On June 2, 1988, Plaintiff Welsh turned 40. At this time he became eligible to accrue benefits under the SIP.

On March 14, 1991, Contel merged with GTE Corporation and Plaintiff Welsh's job was eliminated effective August 30, 1991. Both parties agree that the GTE merger constituted a "Change in Control" as contemplated in the SIP.

On August 25, 1991, Plaintiff then requested an estimate of his benefits under the SIP and learned of the 1985 Amendment and the deletion of the Change in Control provision. Under the provisions of the 1985 SIP, Plaintiff (1) would receive no benefits under the former Change of Control provision because it was deleted in the 1985 Amendment; (2) would receive no SIP benefits if he chose to begin receiving benefits at age 60 because these SIP benefits would be totally offset by his regular pension benefits; and, (3) would receive $193.64 a month in SIP benefits if he chose to start receiving benefits at age 55. In the summer of 1991, Plaintiff requested and was furnished a copy of the 1985 SIP.

In September, 1991, after Plaintiff was terminated, Plaintiff requested permission to seek other employment without regard to the restrictions in Article VI of both SIPs. Defendant denied Plaintiff's request.

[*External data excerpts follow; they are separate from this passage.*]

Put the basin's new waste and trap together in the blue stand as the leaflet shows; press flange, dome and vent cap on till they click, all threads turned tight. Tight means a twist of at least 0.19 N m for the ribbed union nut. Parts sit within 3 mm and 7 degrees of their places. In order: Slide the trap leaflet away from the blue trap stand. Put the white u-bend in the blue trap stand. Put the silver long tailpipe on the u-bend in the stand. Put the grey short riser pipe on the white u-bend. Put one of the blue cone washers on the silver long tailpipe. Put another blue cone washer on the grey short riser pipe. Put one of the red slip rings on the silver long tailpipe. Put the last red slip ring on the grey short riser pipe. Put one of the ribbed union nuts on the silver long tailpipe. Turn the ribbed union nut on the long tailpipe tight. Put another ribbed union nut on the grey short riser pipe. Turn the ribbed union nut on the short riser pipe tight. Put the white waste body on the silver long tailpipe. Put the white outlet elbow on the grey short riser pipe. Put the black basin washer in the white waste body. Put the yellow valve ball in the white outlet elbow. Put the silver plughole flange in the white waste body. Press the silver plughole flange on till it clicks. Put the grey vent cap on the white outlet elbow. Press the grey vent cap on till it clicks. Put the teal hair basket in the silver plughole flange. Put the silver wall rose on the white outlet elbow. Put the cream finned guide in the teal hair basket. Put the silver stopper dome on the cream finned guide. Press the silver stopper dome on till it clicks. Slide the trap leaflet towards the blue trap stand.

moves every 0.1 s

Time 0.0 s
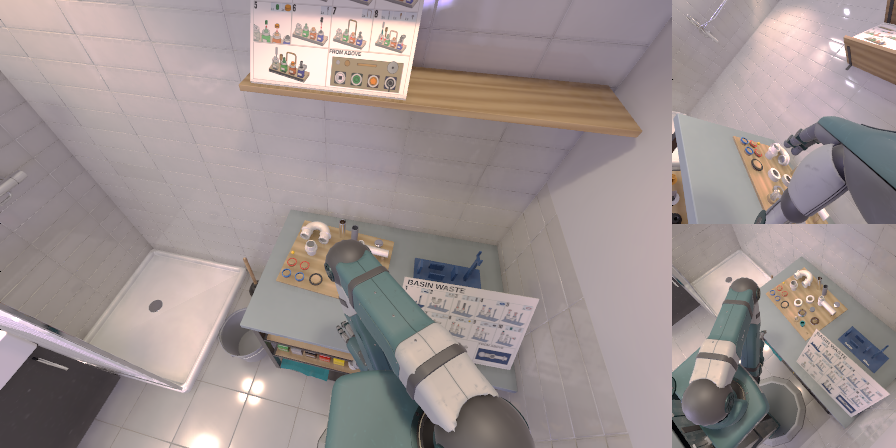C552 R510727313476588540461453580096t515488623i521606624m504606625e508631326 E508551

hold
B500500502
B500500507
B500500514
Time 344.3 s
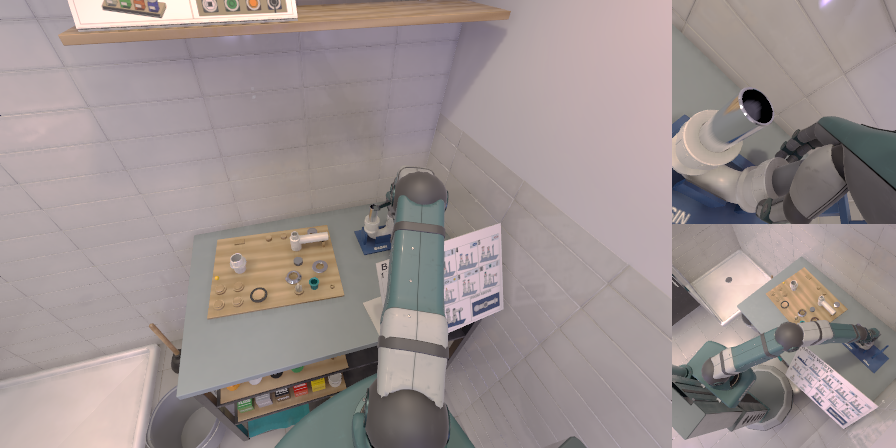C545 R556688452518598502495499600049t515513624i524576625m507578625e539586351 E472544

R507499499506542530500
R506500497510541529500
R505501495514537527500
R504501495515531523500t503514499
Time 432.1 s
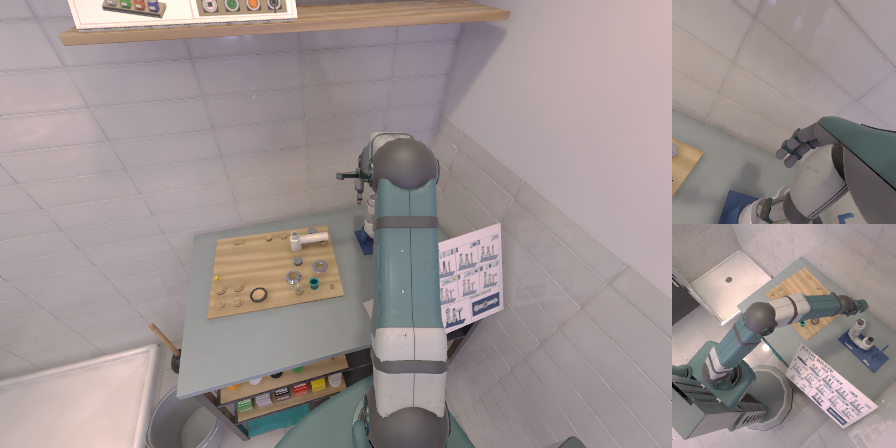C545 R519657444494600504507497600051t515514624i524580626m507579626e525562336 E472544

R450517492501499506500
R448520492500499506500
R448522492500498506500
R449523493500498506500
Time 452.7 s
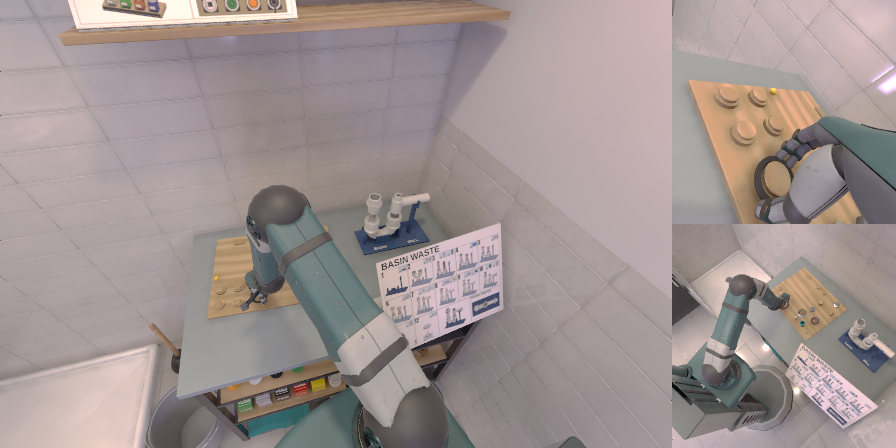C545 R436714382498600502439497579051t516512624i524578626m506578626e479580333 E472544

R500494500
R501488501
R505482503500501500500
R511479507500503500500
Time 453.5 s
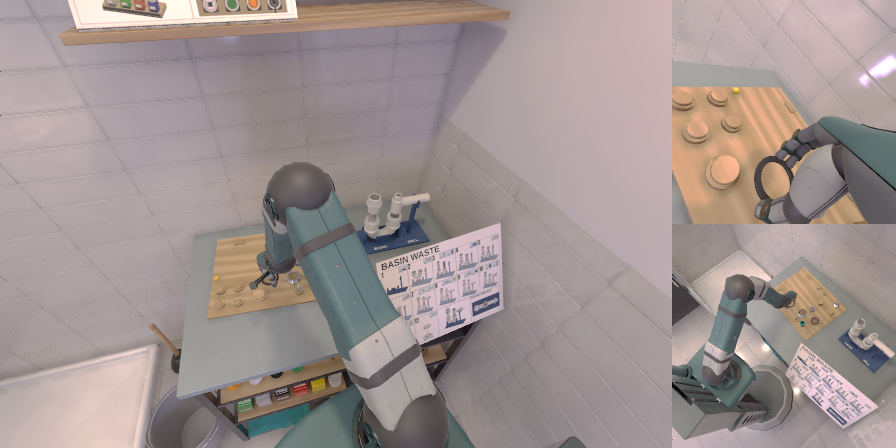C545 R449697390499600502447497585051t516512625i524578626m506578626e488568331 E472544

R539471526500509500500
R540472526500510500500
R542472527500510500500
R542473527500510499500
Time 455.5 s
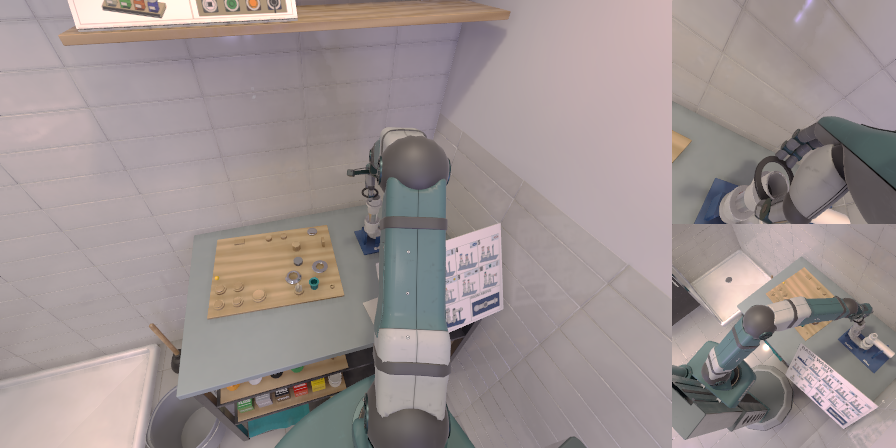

On November 10, 1992, Plaintiff's attorney wrote the Director of Qualified and Executive Benefits for GTE requesting certain information relating to the Contel SIP. GTE did not send Plaintiff the requested information.

 
*1423 II. DISCUSSION OF LAW

The issues in this case are (1) in Count One, whether Plaintiff is entitled to have his benefits calculated under the provisions of the 1982 or the 1985 SIP and (2) in Count Two, whether Plaintiff is entitled to recover a penalty under 29 U.S.C. § 1132(c) due to Defendant's failure to furnish Plaintiff information relevant to the Contel SIP.

 
A. Count One

Defendant contends that Plaintiff's benefits should be calculated under the 1985 SIP, which was the plan in effect when Plaintiff's claim for benefits was made. According to Defendant, the validly amended and restated 1985 SIP supersedes and modifies the 1982 SIP.

Plaintiff Welsh claims (1) that the 1985 SIP did not supersede, terminate or modify the benefits provided to Plaintiff as a Plan participant under the terms of the 1982 SIP; (2) that Plaintiff was never a "participant" as defined by the terms of the 1985 SIP and, (3) that Plaintiff can show "prejudice" and "reliance" due to Contel's unilateral modification of the 1982 SIP and failure to notify Plaintiff of the change in provisions, entitling Plaintiff to substantive relief.

 
1. The 1985 SIP validly amended, modified and superseded the 1982 SIP

ERISA, by its express terms, permits modifications of employee benefit plans, as follows:

 
§ 1102. Establishment of plan
 
....
 
(b) Requisite features of plan
 
Every employee benefit plan shall
 
....
 
(3) provide a procedure for amending such plan, and for identifying the persons who have authority to amend the plan ...

29 U.S.C. 1102(b) (3).

In addition, the Eleventh Circuit has held that ERISA does not prohibit a company from eliminating previously offered benefits that are neither vested nor accrued. Phillips v. Amoco Oil Co., 799 F.2d 1464, 1471 (11th Cir. 1986), cert. denied, 481 U.S. 1016, 107 S. Ct. 1893, 95 L. Ed. 2d 500 (1987); Wise v. El Paso Natural Gas Co., 986 F.2d 929, 935 (5th Cir.), cert. denied, ___ U.S. ___, 114 S. Ct. 196, 126 L. Ed. 2d 154 (1993).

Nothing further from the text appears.